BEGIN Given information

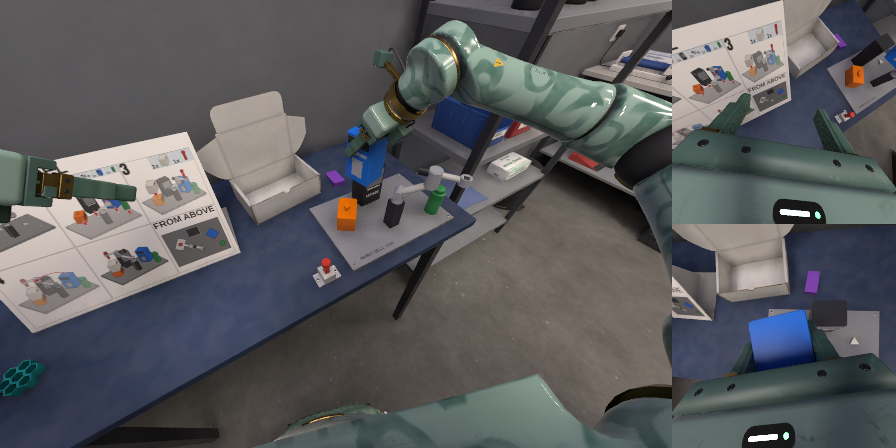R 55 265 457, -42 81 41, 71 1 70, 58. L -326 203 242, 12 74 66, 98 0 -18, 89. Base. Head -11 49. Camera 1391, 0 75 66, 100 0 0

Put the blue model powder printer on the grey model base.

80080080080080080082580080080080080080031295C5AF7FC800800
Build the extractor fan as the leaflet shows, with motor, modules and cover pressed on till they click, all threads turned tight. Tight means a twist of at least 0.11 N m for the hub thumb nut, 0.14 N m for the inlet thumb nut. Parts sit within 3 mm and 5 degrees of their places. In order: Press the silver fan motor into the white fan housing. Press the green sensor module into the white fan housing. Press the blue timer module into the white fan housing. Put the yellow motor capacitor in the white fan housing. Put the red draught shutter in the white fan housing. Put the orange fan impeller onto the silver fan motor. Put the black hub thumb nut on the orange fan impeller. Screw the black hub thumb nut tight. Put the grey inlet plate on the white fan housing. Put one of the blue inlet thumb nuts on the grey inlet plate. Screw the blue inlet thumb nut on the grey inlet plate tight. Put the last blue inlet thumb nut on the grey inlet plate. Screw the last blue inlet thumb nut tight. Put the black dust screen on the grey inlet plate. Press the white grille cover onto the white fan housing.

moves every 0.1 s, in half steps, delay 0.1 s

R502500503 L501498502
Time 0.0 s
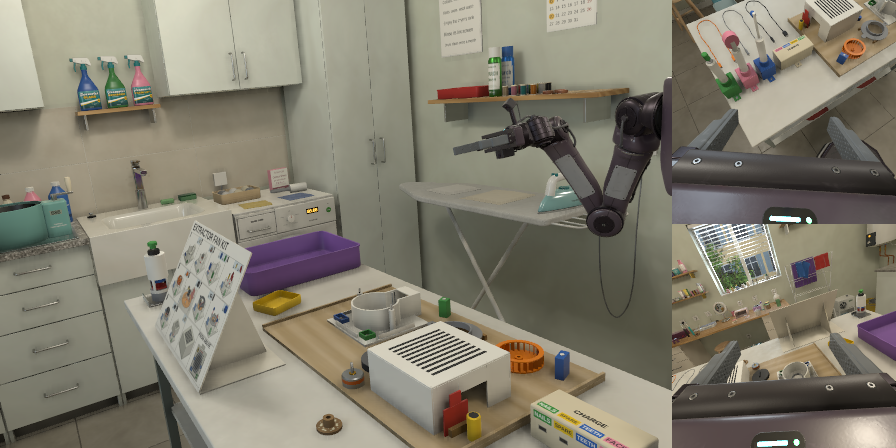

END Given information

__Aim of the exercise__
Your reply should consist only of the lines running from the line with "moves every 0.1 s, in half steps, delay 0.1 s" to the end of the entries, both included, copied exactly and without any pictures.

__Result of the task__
moves every 0.1 s, in half steps, delay 0.1 s

R502500503 L501498502
Time 0.0 s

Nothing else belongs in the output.